Et il n’est peut-être pas surprenant que 2022 soit en passe de devenir la pire année jamais enregistrée en matière de violence, avec près de 50 fusillades meurtrières à ce jour, une réalité qui s’avère un casse-tête majeur pour le gouvernement de coalition de centre-gauche d’Andersson, au pouvoir depuis 2014. Et son propre parti social-démocrate a supervisé des années, voire des décennies, de politique d’intégration ratée sous les premiers ministres précédents.
Offrir refuge à ceux qui fuient la guerre est toujours la bonne chose à faire, mais l’expérience suédoise du multiculturalisme semble avoir empiré depuis 2016.
Je ne suggère pas que les Syriens, ou tout autre groupe de migrants, soient tenus pour responsables de l’augmentation de la criminalité des gangs. Il convient particulièrement de souligner que le modèle d’intégration suédois échouait bien avant leur arrivée, poussant même certains Suédois naturalisés, dont d’autres d’origine moyen-orientale, à soutenir l’extrême droite dans le but de limiter l’immigration.
Mais maintenant, le deuxième plus grand parti du pays, les démocrates suédois, a pour mission de restaurer ce qu’ils perçoivent comme les valeurs suédoises traditionnelles.
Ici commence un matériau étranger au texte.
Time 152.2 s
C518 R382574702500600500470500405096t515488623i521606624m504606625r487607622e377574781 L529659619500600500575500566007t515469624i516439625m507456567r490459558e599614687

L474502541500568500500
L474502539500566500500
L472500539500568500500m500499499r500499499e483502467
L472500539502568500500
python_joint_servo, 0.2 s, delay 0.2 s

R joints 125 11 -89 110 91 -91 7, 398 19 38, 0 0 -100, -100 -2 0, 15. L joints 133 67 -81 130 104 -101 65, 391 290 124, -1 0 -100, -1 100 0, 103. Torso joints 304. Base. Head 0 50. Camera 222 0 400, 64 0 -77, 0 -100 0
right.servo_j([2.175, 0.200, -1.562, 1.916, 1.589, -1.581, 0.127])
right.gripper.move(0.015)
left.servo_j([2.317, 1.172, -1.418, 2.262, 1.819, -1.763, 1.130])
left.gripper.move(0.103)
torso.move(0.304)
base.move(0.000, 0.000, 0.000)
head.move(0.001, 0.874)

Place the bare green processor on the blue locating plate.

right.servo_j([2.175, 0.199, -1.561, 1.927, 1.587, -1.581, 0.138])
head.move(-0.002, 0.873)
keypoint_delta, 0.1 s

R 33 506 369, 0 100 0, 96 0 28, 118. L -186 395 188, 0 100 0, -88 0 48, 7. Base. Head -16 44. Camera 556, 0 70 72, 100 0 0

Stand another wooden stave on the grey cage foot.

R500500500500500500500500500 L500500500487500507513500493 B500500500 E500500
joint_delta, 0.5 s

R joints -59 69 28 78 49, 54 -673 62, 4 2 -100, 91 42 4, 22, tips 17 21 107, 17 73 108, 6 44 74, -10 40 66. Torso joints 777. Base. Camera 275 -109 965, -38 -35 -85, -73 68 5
Historiquement exclus du pouvoir en raison de la réticence des autres partis à s’associer à eux, ils devraient obtenir environ 20% des voix demain, et ils pourraient être sur la bonne voie pour jouer un rôle clé dans une éventuelle coalition de centre-droit qui pourrait finir par diriger le pays pendant les quatre prochaines années.
Ce serait leur première fois au gouvernement, et cela changerait certainement la donne pour le pays. Les priorités des partis comprennent la fin des quartiers ségrégués, la lutte contre le crime organisé et la limitation de l’immigration.
Bien que je puisse moralement être en désaccord avec la fermeture de nos frontières à ceux qui en ont besoin, c’est peut-être la meilleure façon de recalibrer au moins temporairement après des décennies de politiques qui ont échoué.
Alors qu’il est impossible de revenir en arrière sur l’immigration, la Suède doit trouver un moyen de résoudre son problème d’intégration avant qu’il ne soit trop tard. Et la seule façon d’y parvenir est de reconnaître la Suède d’aujourd’hui pour ce qu’elle est vraiment une société multiculturelle.
Alors que l’extrême droite s’emploie effectivement à rendre la Suède encore plus grande, je suis convaincu que nous devons forger une identité nationale plus inclusive qui reconnaisse les changements démographiques des dernières décennies, tout en embrassant les doubles héritages uniques désormais présents dans tout notre pays.
Ce n’est qu’en reconnaissant qui nous sommes qu’il est possible de créer une société qui n’engendre pas l’exclusion ou pire, la criminalité.